He has piled up awards and looks set for even greater acclaim with a moving new drama starring Jessica Chastain, but Michel Franco has no interest in being lured to Tinseltown.
"Memory", which premiered at the Venice Film Festival on Friday, packs more moral conundrums into its 100 minutes than many directors manage in an entire career.
Featuring Chastain as a recovering alcoholic who meets a dementia patient, played by Peter Sarsgaard, it tackles buried trauma, the weakness of memory and the rights of disabled people to control their own lives.
Franco wrote and produced "Memory", as he has all his films.
Still just 44, he has covered a wide range of vital topics in his work, from a nightmarish military coup in "New Order" (which won the Grand Jury prize in Venice in 2020) to terminal illness in "Chronic" (best screenplay at Cannes in 2015), to teenage bullying in "After Lucia" (winner of the Un Certain Regard section at Cannes in 2012).
The latter attracted renowned actor Tim Roth ("Pulp Fiction"), who has since appeared in two of Franco's films, "Chronic" and "Sundown".
But despite now working with one of Hollywood's biggest stars in Chastain, Franco is determined not to follow fellow Mexican directors like Alfonso Cuaron, Guillermo del Toro and Alejandro Gonzalez Inarritu to Los Angeles.
"Where I feel comfortable is in Mexico City. There are fewer rules," Franco told AFP in Venice.
"What is very interesting about the United States are the actors.
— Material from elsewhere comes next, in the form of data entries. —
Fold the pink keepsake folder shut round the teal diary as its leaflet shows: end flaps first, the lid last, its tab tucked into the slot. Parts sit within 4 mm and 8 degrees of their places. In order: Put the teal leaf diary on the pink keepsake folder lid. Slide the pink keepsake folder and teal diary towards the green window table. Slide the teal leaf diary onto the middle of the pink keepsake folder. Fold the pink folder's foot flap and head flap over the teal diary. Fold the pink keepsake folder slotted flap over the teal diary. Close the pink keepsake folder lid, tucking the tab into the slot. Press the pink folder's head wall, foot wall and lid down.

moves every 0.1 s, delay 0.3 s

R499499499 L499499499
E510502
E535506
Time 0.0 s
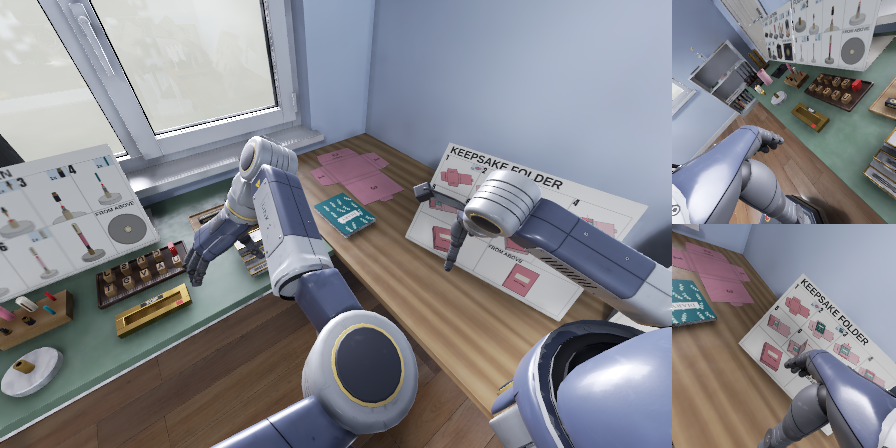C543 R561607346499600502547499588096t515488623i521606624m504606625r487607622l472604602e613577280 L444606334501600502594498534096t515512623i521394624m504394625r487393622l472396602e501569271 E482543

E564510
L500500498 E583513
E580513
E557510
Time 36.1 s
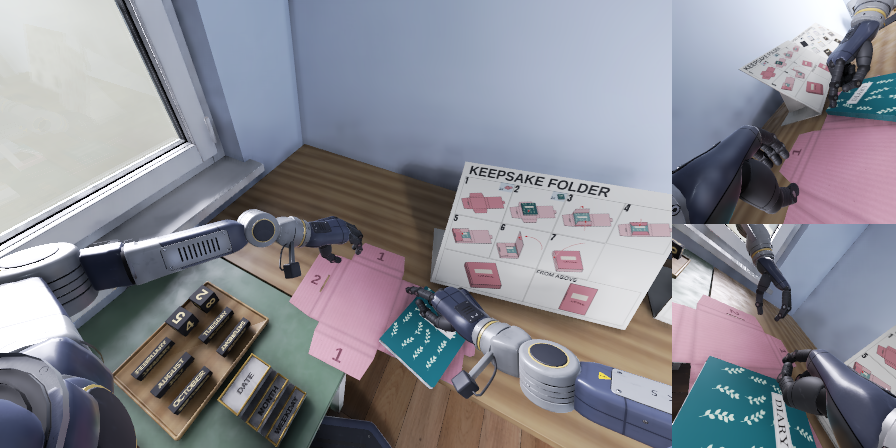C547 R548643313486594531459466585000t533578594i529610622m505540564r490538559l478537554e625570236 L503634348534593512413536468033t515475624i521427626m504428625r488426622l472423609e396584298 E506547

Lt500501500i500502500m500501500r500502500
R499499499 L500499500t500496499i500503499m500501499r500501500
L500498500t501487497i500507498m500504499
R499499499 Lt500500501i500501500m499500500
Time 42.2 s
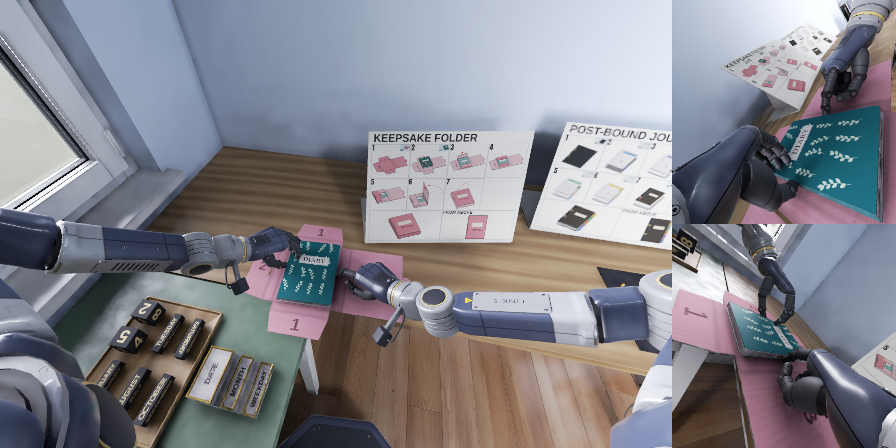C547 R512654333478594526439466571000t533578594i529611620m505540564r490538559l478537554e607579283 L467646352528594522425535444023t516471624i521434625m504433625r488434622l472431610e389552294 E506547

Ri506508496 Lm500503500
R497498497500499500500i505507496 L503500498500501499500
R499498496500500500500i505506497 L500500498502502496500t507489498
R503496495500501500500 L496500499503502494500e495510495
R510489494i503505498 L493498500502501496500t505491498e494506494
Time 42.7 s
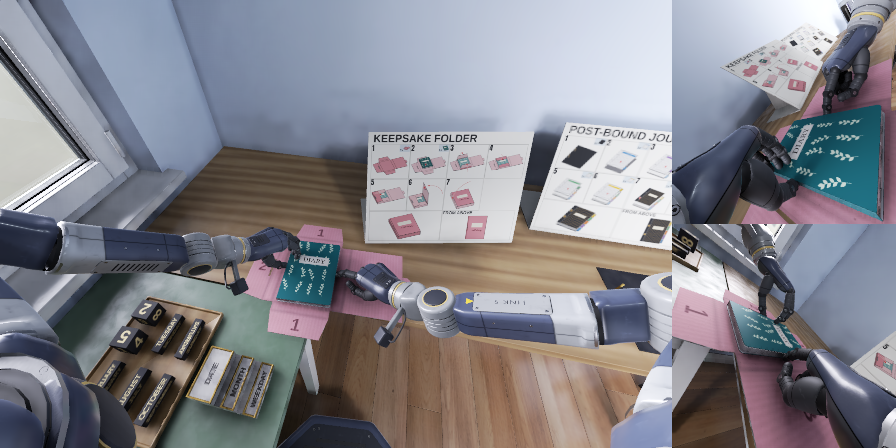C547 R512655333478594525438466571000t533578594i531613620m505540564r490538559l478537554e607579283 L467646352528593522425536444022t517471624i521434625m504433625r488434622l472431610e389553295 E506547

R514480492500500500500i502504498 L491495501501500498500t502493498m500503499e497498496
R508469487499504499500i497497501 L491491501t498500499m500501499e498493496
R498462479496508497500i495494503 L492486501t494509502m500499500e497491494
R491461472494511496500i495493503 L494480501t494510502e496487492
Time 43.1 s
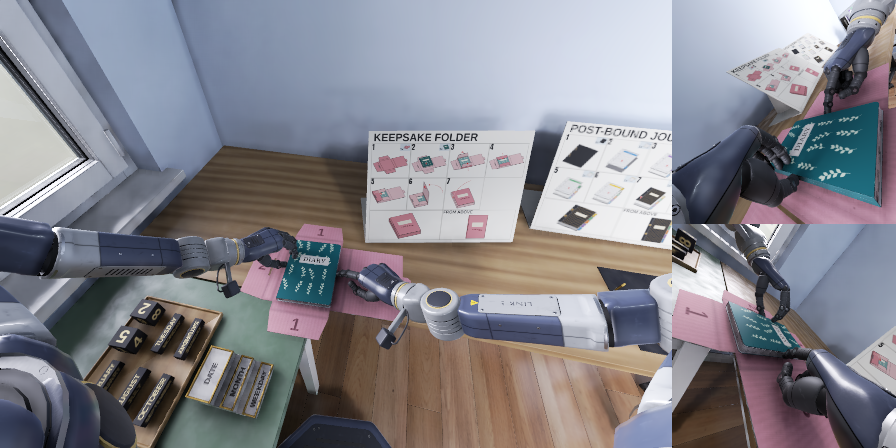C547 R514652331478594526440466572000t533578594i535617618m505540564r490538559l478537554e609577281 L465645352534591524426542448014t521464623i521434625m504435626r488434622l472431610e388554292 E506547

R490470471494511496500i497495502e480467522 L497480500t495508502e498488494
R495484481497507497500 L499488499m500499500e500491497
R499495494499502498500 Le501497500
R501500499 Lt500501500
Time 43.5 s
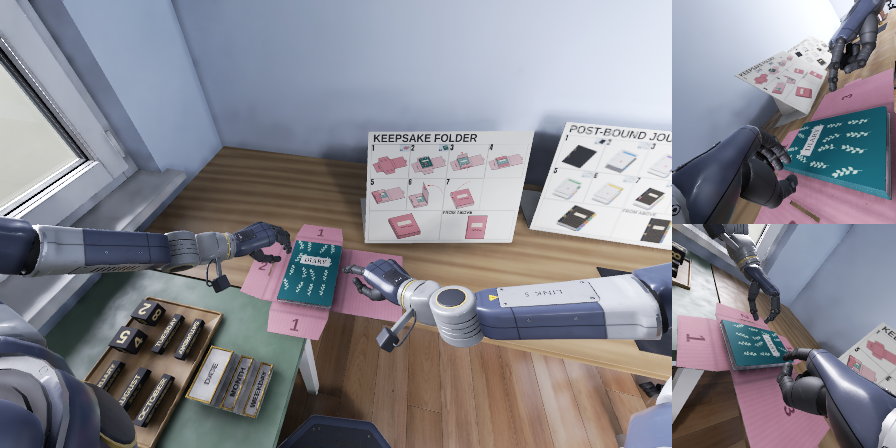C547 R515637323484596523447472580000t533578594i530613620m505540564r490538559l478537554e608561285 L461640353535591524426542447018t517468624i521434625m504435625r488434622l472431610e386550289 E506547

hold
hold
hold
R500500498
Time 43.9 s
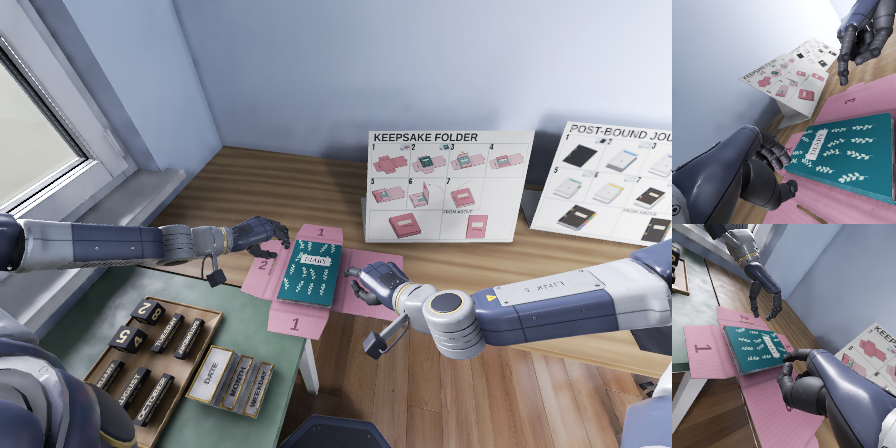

In Mexico there are good actors, but the big leagues are in New York, in Los Angeles," he explains.
"I would never work in Hollywood," he said. "I would never work for a studio where I don't have the final cut of my film."
Nor is he a fan of streaming services, which he describes as "the enemies of cinemas".
- 'Insecurities, fears' -
Speaking ahead of the premiere of "Memory", Franco told AFP he had to delve deep into his anxieties for the script.
"One of my biggest fears is losing my mind. That's why I'm interested in exploring dementia," Franco told AFP.
But he insists his films are not born from a desire to tackle a particular theme.
"'Chronic' came out from seeing the nurse who cared for my grandmother, I had her right there in front of me every day."
For "Memory", the initial spark was imagining someone being followed home from a high school reunion, which is how the main characters meet.
"I didn't know why or who they were. But that was the first thing that occurred to me," Franco said.
Parents often fail their children in Franco's films, but he says: "I try not to see them as villains because then it's uninteresting.
"I am interested in broken people, who have not completely finished inventing themselves. People with insecurities, with fears, give me more confidence than those who think they have everything clear," he added.
His scripts are brutally precise but never weighed down with explanatory dialogue, preferring to let performances and visual details do the work.
"The more I can achieve without dialogue, the better. The rule is 'less is more'," he said.